Analisis Daya Gabung Daya gabung adalah kemampuan dari suatu tetua galur murni untuk menurunkan sifat-sifat yang diinginkan ke hibrida F1 . Ada dua macam daya gabung yaitu Daya Gabung Umum (DGU) dan Daya Gabung Khusus (DGK). Menurut Falconer (1981) efek DGU dan DGK adalah indikator penting dari nilai potensial
suatu
galur
murni
dalam
kombinasi
hibrida.
Welsh
(1981)
menambahkan bahwa kemampuan berkombinasi umum (DGU) terutama
merupakan hasil dari aksi gen aditif, sedangkan kemampuan berkombinasi spesifik (DGK) merupakan hasil dari gen dominan, epistasis dan aditif. Menurut Griffing (1956) dalam melakukan analisis daya gabung diperlukan tiga set materi genetik yaitu tetua, F1 hasil silangan serta resiprokalnya. Dengan menggunakan ketiga set materi genetik tersebut, Griffing memberikan empat metode dalam analisis daya gabung yaitu Metode 1 yang melibatkan tetua, F1 hasil silangan serta resiprokalnya, Metode 2 melibatkan tetua dan hanya F1 hasil silangannya saja, Metode 3 melibatkan F1 hasil silangan serta resiprokalnya tanpa tetua dan Metode 4 hanya melibatkan F1 hasil silangan saja. Analisis daya gabung umumnya digunakan dalam program pemuliaan tanaman pangan, misalnya pada padi dan jagung. Pada pepaya, metode ini masih jarang
dilakukan.
Subhadrabandhu
dan
Nontaswatsri
(1997)
mencoba
menggunakan metode ini pada pepaya. Dengan memanfaatkan Metode 1 Model 1 menurut Griffing dan menggunakan tiga kultivar pepaya yaitu Khaek Dam, Eksotika #20 serta Tainung #5 diperoleh informasi bahwa Daya Gabung Umum (DGU) ketiga tetua tersebut berbeda nyata pada ke-14 karakter yang diamati yang meliputi fase vegetatif, fase generatif dan kualitas buah.

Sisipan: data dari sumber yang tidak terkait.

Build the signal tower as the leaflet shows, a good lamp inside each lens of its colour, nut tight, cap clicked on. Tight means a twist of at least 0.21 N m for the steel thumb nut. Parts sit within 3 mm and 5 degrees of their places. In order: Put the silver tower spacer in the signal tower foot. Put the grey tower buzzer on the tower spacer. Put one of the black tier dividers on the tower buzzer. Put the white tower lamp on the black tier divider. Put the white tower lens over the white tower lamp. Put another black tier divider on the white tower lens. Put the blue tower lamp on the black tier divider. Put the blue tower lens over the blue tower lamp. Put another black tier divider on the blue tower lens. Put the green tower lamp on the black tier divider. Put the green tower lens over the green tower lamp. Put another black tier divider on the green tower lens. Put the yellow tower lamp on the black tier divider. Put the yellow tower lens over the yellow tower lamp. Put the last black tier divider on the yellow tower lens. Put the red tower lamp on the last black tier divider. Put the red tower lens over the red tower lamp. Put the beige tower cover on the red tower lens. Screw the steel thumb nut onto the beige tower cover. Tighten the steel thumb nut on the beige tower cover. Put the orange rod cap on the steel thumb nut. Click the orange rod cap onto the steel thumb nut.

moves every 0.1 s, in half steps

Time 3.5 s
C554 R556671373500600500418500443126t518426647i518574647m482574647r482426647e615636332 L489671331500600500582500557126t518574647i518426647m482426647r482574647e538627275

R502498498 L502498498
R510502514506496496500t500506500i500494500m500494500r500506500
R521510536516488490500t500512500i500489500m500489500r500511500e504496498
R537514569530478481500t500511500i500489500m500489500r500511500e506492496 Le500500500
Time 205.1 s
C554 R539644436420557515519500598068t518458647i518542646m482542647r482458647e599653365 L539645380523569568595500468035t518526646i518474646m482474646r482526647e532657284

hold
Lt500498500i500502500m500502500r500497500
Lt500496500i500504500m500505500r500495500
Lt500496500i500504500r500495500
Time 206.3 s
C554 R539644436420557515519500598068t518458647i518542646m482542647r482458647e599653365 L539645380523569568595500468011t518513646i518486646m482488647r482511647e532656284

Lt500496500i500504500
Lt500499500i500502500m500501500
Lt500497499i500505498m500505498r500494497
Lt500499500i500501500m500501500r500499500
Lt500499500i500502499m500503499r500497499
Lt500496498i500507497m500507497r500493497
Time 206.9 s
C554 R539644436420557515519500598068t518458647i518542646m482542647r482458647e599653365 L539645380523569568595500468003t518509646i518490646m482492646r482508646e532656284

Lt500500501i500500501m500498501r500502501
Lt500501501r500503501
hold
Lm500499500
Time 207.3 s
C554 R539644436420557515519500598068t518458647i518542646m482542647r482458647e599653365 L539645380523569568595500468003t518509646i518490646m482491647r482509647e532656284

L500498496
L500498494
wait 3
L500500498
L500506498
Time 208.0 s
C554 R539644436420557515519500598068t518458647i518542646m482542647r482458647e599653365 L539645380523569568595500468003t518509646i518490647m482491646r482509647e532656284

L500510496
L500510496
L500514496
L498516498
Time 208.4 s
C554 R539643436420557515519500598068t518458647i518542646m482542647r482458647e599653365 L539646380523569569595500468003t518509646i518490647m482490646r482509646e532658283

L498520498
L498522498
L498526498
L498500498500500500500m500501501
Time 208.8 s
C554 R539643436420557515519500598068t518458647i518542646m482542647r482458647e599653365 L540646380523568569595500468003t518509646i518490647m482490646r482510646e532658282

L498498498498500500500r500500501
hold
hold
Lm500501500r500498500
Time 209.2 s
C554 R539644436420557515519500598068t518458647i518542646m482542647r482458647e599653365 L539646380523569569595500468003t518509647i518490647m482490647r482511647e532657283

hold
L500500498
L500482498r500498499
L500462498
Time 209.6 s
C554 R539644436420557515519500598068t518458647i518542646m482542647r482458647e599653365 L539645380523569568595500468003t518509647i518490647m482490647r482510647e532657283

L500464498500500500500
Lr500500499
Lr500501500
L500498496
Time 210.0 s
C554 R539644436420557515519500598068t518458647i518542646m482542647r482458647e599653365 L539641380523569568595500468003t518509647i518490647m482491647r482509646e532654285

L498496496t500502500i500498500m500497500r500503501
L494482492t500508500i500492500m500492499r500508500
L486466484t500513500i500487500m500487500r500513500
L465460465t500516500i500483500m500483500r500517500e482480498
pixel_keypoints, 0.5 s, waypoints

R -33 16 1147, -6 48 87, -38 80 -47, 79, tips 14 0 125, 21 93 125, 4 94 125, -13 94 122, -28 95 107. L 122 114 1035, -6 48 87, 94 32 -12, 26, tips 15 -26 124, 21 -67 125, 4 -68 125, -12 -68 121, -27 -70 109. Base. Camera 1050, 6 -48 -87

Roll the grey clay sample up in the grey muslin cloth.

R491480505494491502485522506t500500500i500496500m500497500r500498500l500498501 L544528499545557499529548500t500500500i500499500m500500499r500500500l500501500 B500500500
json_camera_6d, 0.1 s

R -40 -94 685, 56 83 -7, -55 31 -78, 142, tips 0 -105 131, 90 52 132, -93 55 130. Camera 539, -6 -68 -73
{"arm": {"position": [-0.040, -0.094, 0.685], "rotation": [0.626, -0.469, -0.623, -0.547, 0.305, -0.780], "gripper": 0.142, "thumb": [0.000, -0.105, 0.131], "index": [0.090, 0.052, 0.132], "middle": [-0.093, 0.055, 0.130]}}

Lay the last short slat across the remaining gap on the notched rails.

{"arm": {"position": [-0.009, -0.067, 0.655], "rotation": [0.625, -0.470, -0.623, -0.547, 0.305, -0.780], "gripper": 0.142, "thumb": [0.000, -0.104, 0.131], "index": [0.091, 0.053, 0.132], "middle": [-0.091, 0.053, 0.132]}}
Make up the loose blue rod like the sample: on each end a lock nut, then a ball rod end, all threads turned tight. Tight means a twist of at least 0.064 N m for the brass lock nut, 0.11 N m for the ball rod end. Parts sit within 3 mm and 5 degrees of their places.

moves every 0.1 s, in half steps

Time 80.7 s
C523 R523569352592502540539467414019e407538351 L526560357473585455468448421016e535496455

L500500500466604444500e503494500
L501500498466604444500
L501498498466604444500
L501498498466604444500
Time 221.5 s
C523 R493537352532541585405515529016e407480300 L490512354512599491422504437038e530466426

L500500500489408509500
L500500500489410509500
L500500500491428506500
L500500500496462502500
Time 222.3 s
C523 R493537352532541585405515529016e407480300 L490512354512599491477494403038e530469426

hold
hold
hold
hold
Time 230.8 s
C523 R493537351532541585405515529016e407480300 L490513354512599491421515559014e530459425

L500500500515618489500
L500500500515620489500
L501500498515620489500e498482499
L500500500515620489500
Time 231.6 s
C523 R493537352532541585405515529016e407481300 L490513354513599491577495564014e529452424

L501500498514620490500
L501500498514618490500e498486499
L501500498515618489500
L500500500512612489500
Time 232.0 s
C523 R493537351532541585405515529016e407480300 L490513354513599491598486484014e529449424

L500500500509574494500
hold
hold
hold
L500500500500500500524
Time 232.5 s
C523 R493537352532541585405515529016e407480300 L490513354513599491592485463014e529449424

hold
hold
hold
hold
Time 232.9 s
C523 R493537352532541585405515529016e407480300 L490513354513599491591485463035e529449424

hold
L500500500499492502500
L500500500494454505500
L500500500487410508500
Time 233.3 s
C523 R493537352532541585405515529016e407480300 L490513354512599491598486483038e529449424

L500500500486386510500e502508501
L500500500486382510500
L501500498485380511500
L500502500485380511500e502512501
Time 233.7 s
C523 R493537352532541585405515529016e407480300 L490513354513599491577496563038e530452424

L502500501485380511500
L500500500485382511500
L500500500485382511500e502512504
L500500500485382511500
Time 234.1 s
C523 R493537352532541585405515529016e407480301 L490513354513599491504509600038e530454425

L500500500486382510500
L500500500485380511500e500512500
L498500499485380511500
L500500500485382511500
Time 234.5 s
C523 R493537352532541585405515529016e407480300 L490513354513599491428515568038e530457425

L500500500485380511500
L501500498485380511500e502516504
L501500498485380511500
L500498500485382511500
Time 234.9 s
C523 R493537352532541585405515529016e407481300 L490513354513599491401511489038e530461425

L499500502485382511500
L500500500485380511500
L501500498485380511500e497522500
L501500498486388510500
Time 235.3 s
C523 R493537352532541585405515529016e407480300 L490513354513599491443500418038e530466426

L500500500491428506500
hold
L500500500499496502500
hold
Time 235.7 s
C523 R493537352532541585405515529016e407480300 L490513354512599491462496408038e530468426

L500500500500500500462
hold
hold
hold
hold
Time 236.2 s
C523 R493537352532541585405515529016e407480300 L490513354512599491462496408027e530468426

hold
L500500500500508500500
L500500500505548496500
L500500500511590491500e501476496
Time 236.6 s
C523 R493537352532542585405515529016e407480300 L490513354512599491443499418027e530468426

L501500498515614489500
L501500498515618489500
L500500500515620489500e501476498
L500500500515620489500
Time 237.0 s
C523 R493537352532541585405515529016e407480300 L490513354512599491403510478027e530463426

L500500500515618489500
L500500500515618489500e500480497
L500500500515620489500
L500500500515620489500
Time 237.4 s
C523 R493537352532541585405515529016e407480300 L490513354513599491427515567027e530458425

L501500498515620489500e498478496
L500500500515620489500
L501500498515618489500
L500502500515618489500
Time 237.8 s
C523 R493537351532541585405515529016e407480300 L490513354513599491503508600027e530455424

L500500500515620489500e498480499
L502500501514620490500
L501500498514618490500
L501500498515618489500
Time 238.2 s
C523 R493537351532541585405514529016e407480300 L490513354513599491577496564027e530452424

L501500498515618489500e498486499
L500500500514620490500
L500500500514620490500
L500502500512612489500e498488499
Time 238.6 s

Efek Daya Gabung Khusus (DGK) juga berbeda nyata pada karakter yang diamati sedangkan efek resiprokal hanya berbeda pada bobot buah yang menggambarkan adanya efek maternal pada karakter tersebut. Program pemuliaan pepaya di Indonesia juga pernah memanfaatkan prosedur analisis daya gabung ini. Balai Pengkajian Teknologi Pertanian Malang pada tahun 1992 melakukan silang dialel resiprokal enam tetua. Kegiatan seleksi dan evaluasi hibrida F1 dilaksanakan pada tahun 1993-1995 di Wajak dan pada tahun 1999 dilepas varietas Sari Rona hasil seleksi nomor aksesi PSLK-03. Varietas Sari Rona adalah inbrida generasi ketiga dari persilangan varietas Meksiko x Dampit (Purnomo, 2001). Hasil penelitian Indriyani (2002) dan Indriyani et al. (2002) yang memanfaatkan Metode 4 menurut Griffing dan menggunakan lima genotipe pepaya yaitu genotipe nomor 99-010, 99-014, 99-015, 99-017 dan 99-020 diperoleh informasi bahwa penduga ragam DGU berbeda nyata pada letak buah pertama, umur panen buah pertama dan hasil, sedangkan penduga ragam DGK
berbeda nyata pada saat perkecambahan, persentase perkecambahan dan umur panen buah pertama. Dari penelitian ini diketahui bahwa genotipe 99-015 merupakan tetua penggabung umum yang baik untuk letak buah pertama, umur panen buah pertama dan hasil, sedangkan genotipe 99-020 merupakan tetua penggabung umum yang baik untuk letak buah pertama dan hasil. Hasil penelitian Subhadrabandhu dan Nontaswatsri (1997) menunjukkan bahwa pada karakter umur berbunga, tinggi letak bunga pertama, diameter batang saat berbunga pertama, jumlah node dari permukaan tanah sampai letak buah pertama, bobot buah, panjang buah, diameter bauh, persentase rongga buah, kekerasan buah, tebal buah dan padatan total terlarut dipengaruhi oleh ragam aditif. Hasil ini sejalan dengan hasil penelitian Indriyani (2002) dan Indriyani et al. (2002) yang menunjukkan bahwa karakter umur panen buah pertama, letak buah pertama dan hasil dipengaruhi oleh ragam aditif. Nilai ragam aditif yang tinggi artinya nilai persilangan dapat diduga berdasarkan fenotipe induknya tanpa harus menguji keturunan untuk menentukan induk yang diinginkan. Masny et al. (2005) menambahkan jika hal ini terjadi maka tetua yang diinginkan dapat ditentukan dengan melihat DGU- nya.